Linking BOLD and iNat to populate iNat observations?

I am wondering what is the best strategy to link iNat and BOLD, for legacy observations and for future ones, in order to populate iNat with observations that were checked and to help the computer vision model.

For instance, we can duplicate pictures in both systems, but that would not be very efficient.
If this is an option, is batch import from BOLD feasible?. Please note that I am talking about transferring someone’s own pictures that (s)he is sure of, not from other folks.

Another possibility is to cross links to have the same picture in both systems (the picture would be hosted only in one place, and e-framed in the other, like in GBIF). Is that feasible? Though I suppose that iNat needs to host the pictures.

If cross linking is feasible, would it be better for future observations, to first put the obs on iNat and make a link in BOLD to the picture, or the reverse?

I hope my questions are clear,
Thanks

Welcome to the iNat forum!

I think that there’s an existing feature request that addresses your question here:
https://forum.inaturalist.org/t/allow-gbif-and-bold-photos-to-be-used-for-species-pages-lacking-photos/30348

You could vote and contribute thoughts there.

There’s also a recent discussion on DNA sequence data here: https://forum.inaturalist.org/t/integration-of-dna-sequence-data/37814
that may be applicable.

In general, duplicating records from other databases on iNat wouldn’t be good practice, but (personal opinion) it seems like allowing images from BOLD in the same way as for other sources as outlined in the feature request above would be a useful feature.

2 Likes

Wierd thought came to mind. Dating/hookup apps when you live in a city with few prospects. So you join all the apps to spread a wider net – only to find that the same few prospects have also joined all the apps, and you see the same people no matter which one you sign in to.

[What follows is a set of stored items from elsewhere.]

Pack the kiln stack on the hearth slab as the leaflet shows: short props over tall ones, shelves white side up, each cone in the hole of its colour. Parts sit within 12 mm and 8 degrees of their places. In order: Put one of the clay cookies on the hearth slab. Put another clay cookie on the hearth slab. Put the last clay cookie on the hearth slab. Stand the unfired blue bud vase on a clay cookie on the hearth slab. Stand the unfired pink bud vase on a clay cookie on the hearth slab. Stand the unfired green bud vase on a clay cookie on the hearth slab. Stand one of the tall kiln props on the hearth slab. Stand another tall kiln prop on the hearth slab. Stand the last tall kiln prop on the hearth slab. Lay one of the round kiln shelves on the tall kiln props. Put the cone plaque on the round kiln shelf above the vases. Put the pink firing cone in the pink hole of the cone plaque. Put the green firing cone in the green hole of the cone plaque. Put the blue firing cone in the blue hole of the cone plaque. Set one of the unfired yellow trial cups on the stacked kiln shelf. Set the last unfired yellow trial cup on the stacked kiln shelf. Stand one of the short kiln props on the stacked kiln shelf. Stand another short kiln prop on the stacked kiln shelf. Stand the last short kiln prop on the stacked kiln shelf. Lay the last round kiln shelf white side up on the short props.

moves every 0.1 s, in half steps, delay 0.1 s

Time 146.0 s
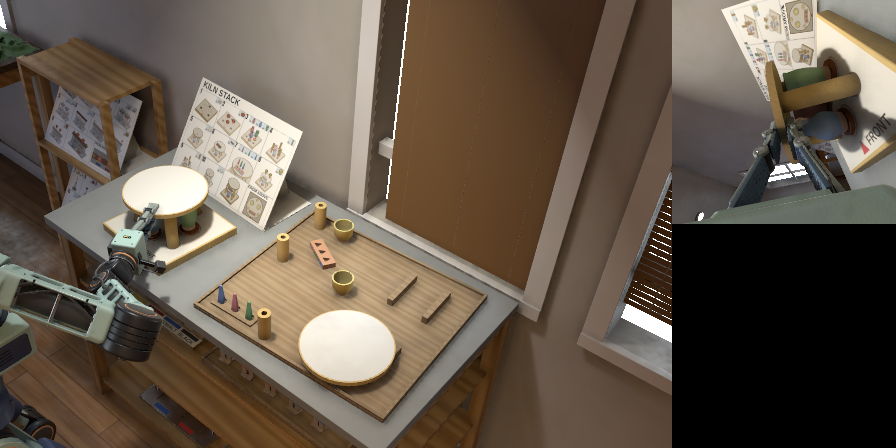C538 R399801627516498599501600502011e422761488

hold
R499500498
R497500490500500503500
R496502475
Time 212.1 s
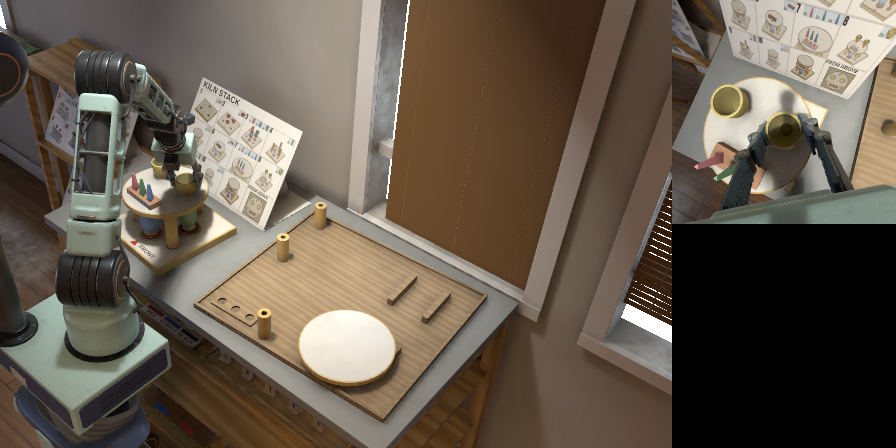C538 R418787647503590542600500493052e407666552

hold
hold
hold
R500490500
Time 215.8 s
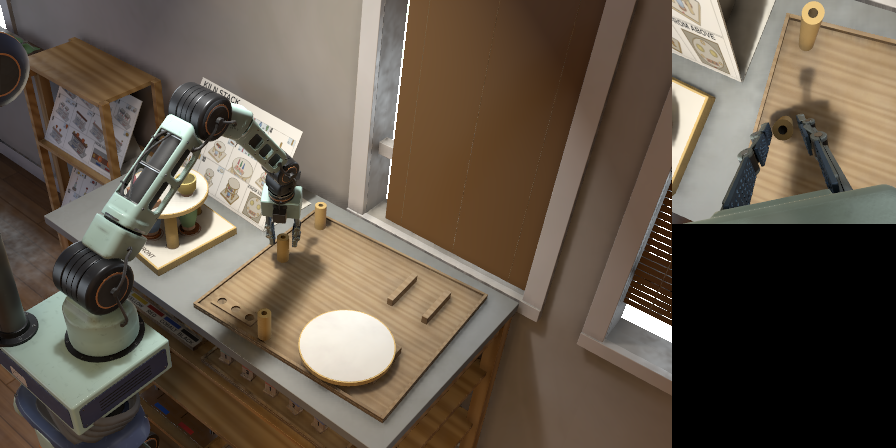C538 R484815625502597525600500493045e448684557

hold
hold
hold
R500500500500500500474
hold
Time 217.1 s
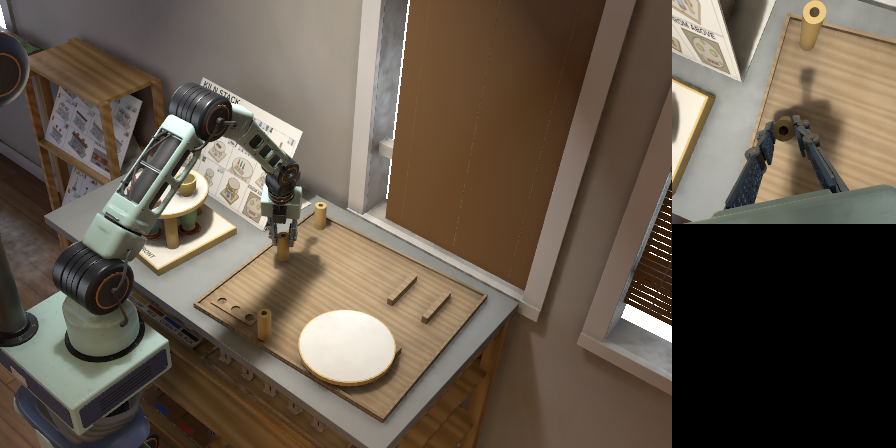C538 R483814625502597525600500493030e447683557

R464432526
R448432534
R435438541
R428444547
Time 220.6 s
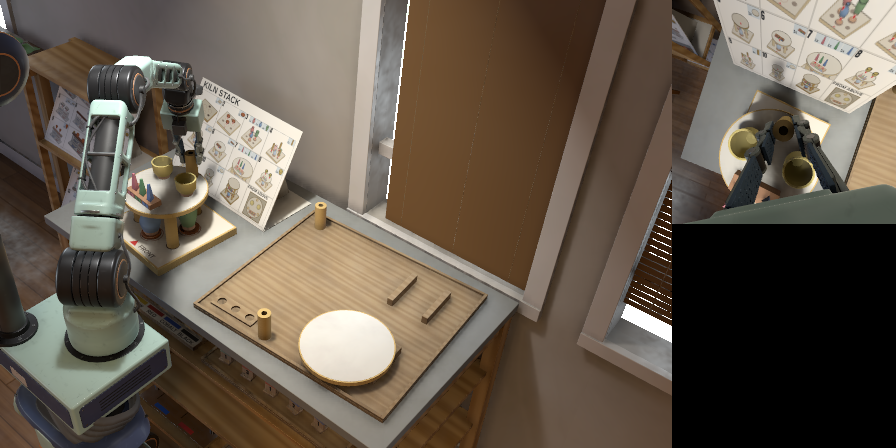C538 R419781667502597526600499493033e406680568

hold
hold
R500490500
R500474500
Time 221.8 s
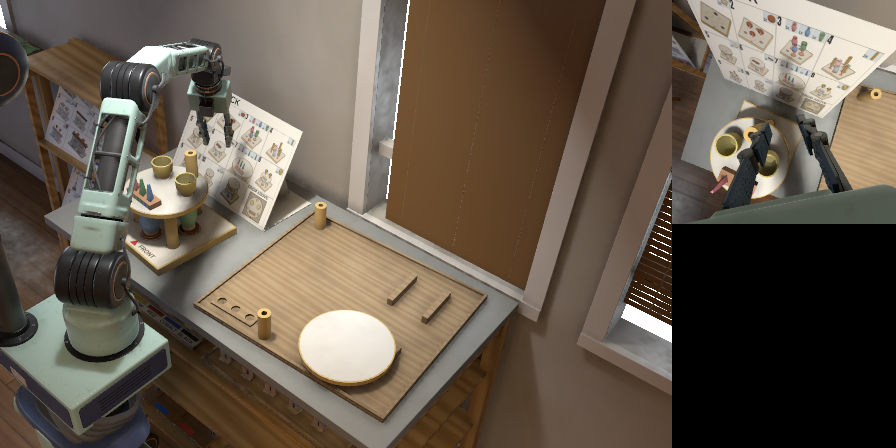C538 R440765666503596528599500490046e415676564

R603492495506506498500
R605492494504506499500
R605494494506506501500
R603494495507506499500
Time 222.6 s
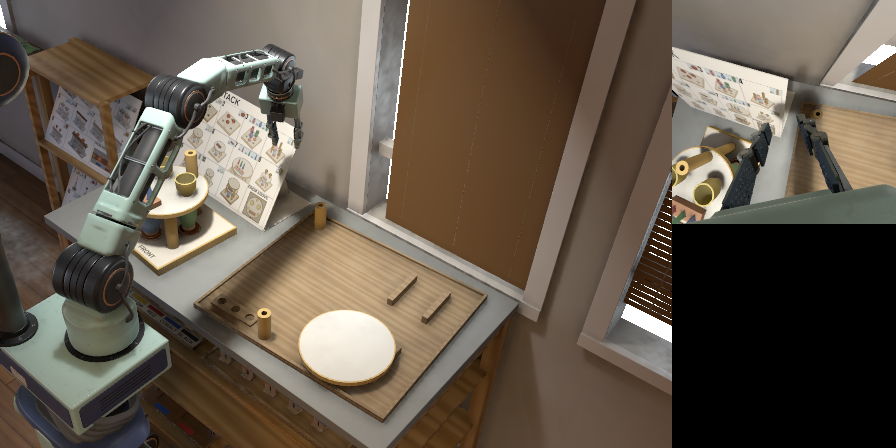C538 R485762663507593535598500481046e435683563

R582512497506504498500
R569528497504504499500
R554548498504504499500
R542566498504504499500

I have seen several of these threads recently; link iNat to this or that other site. But doesn’t that imply that the sites are redundant? If two sites serve different, or even complementary purposes, they wouldn’t need the same data.

The usual common denominator of fields for describing species occurrence data are: what, where, when and by whom. Beyond that basic set of fields there are many different specialist domains with their own extended data. For example, iNat focusses on images and citizen science, GenBank on sequence data, herbaria/fungaria on vouchered specimens etc. For good reasons there is no single biodata repository that serves all purposes, but they do share a common core of attributes. So no, I don’t think the existence of multiple sites with a subset of the same kind of data are redundant.

GBIF aggregates this diversity of biodata and relies on a standardised common-core set of fields (the Darwin Core). Many of us contribute data to several of specialist repositories and it makes sense to cross-link records, and not to try and squash data into a single repository that inevitably won’t do a good job for everything.

It does mean that GBIF may receive different ‘views’ of the same data from different sources, but then de-duplication of GBIF records is one of many steps necessary to make any data downloaded from GBIF fit-for-purpose.

3 Likes

The information is definitely complementary and there is also necessary overlap (metadata). These sites are for researchers at all levels, and researchers could definitely use the links.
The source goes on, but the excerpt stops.